Incluso depositó en ella unas expectativas tan grandes.

—El Orfanato del Valle hacía mucho más que solo retenernos. Y estoy segura de que tú lo sabes mejor que yo.

Siete se mordió el labio, llena de resentimiento, pero no dijo nada.

—Tardé años en volverme lo suficientemente fuerte como para enfrentarme al orfanato. Pero cuando finalmente regresé, ya solo quedaban ruinas. Durante todo este tiempo no he dejado de buscarlos, pero se esconden muy bien.
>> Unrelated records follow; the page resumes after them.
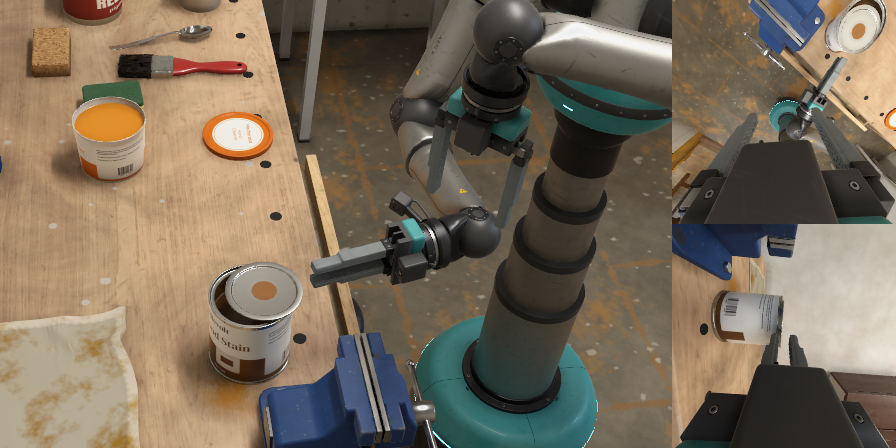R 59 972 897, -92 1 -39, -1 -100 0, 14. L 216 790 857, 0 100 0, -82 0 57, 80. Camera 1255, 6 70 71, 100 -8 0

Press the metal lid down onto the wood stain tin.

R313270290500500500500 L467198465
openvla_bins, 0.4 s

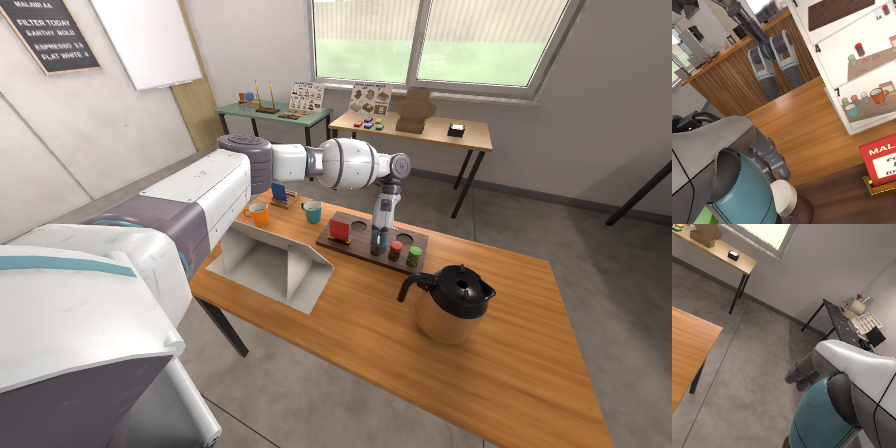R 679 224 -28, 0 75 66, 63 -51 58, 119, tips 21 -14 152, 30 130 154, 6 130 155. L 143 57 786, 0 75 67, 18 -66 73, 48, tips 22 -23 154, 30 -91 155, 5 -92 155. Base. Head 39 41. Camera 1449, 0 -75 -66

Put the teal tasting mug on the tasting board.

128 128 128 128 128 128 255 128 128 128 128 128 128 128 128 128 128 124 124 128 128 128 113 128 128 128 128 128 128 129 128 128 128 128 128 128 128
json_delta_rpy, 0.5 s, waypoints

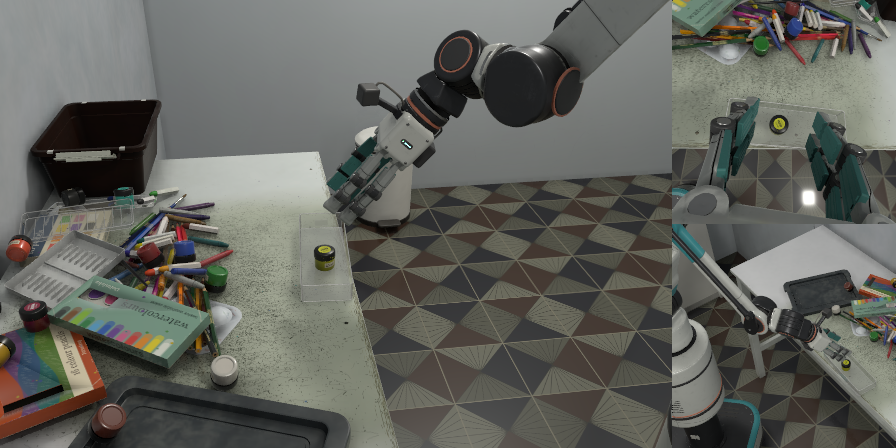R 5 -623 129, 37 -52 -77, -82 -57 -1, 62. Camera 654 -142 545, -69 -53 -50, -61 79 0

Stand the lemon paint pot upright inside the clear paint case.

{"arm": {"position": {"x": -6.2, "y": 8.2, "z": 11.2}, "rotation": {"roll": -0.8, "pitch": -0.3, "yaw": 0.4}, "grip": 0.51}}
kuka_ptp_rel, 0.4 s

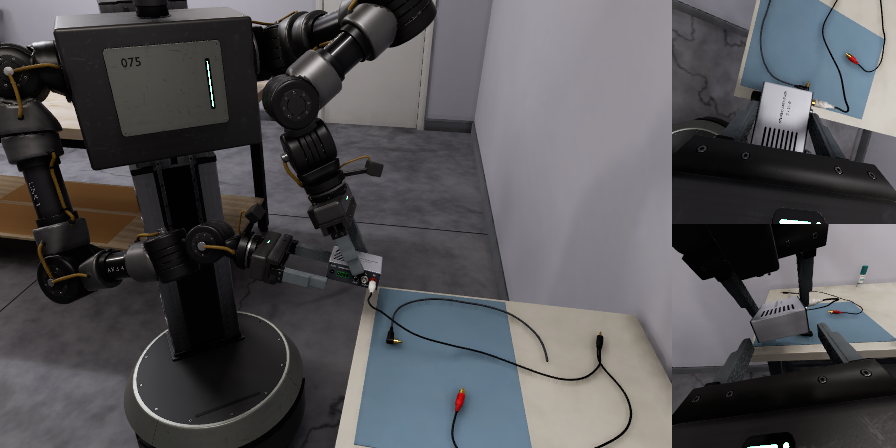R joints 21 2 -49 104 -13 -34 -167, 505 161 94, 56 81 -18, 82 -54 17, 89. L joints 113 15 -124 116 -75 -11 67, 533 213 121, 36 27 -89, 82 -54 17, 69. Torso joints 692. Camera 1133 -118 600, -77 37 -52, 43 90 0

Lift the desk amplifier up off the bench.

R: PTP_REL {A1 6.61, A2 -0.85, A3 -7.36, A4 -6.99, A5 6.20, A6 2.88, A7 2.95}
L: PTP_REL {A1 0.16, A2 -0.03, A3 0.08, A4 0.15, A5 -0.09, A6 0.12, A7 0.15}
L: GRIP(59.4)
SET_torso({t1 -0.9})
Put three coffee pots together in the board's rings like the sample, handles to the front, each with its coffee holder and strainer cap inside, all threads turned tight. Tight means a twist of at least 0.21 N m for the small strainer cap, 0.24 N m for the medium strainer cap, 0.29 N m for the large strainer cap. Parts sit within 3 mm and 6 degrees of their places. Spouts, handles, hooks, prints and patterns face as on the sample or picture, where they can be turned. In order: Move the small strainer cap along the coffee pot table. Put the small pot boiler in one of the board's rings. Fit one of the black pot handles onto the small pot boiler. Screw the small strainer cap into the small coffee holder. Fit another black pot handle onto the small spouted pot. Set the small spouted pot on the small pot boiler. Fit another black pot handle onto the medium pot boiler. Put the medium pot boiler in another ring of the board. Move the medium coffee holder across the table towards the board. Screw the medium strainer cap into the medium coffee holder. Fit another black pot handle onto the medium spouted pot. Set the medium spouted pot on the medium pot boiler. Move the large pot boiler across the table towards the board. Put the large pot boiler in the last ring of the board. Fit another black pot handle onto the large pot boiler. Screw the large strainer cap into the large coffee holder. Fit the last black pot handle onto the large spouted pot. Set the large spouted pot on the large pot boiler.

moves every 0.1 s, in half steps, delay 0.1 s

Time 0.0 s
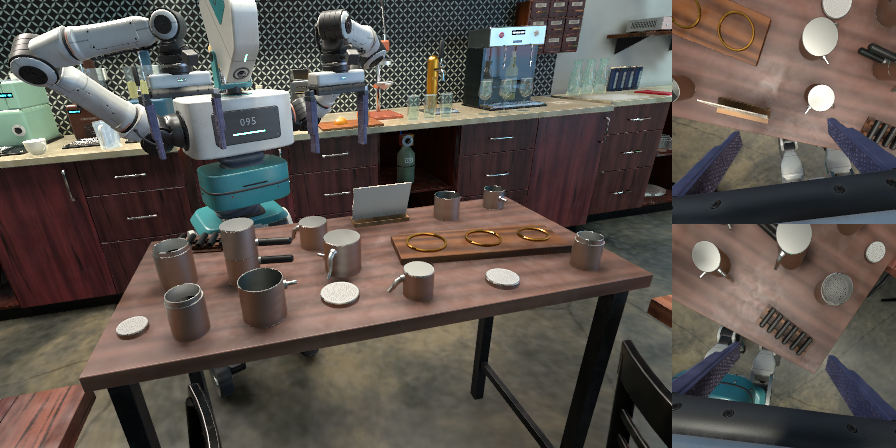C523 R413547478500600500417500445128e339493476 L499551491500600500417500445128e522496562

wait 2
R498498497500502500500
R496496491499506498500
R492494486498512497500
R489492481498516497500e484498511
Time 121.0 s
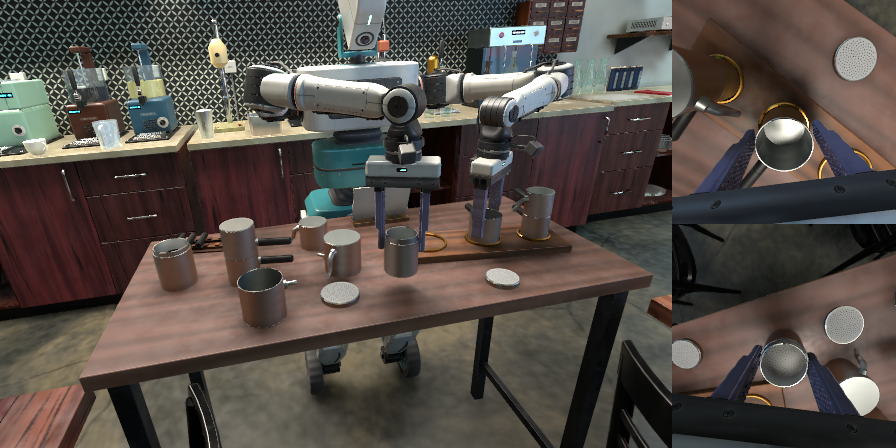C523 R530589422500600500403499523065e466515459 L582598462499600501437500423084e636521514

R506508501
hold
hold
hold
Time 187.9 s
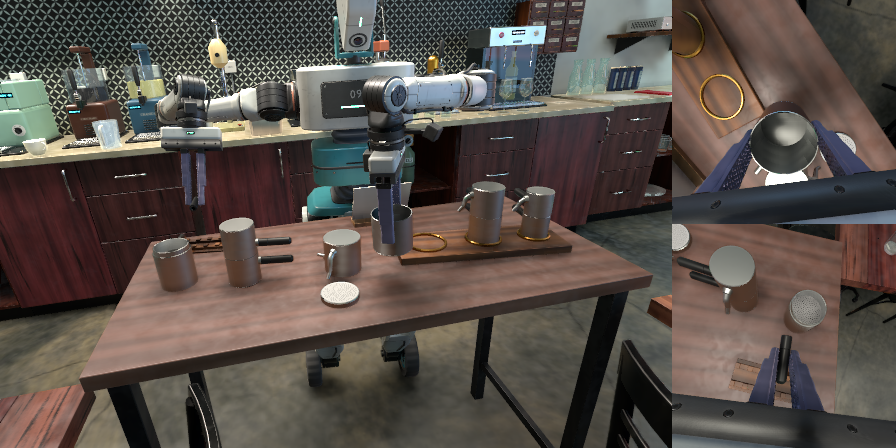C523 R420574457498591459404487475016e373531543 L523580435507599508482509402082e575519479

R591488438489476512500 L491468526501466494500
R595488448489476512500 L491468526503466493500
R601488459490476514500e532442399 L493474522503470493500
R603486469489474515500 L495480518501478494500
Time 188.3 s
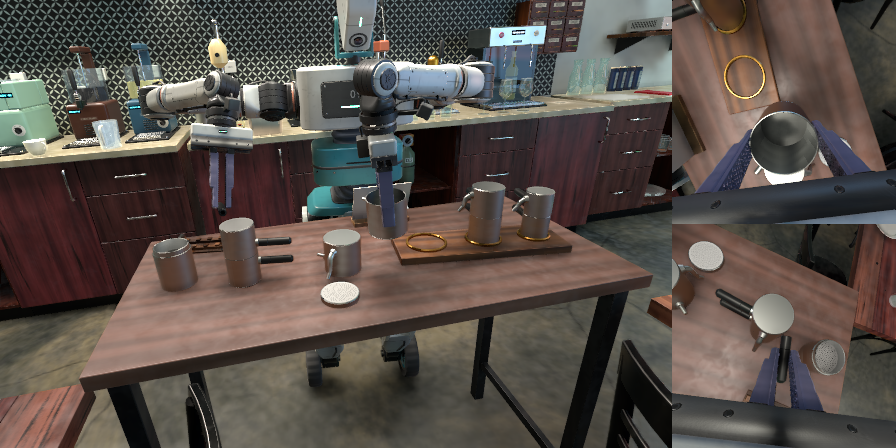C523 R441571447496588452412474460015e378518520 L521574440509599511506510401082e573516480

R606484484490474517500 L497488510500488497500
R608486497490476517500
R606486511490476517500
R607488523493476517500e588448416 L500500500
Incluso cuando encuentro una pista, alguien se encarga de borrarla de inmediato, así que no he logrado ningún avance real.

Siete recordó de pronto cómo, hace unos años, su organización recibió una orden de exterminio y fueron atacados brutalmente por al menos tres grupos diferentes. Tuvieron que sacrificar muchas piezas clave para poder sobrevivir.

Así que no estaba mintiendo.

Pero, ¿qué importaba si no mentía? Entre ellas no solo se interponían más de diez años de separación, sino un abismo insalvable.

—¿Conoces a Julián?

Roxana no se anduvo con rodeos.

—Es mi subordinado. ¿Peleaste con él?

Siete soltó un bufido frío.

—Él no tiene el nivel para pelear conmigo. Pero sé que se infiltró en el Hospital Edson y encontró algunas cosas. Lamentablemente, lo atraparon cuando intentaba escapar.

La mirada de Roxana se volvió gélida al instante.

—¿Sabes dónde está ahora?

Al ver el cambio en su expresión, Siete la observó detenidamente.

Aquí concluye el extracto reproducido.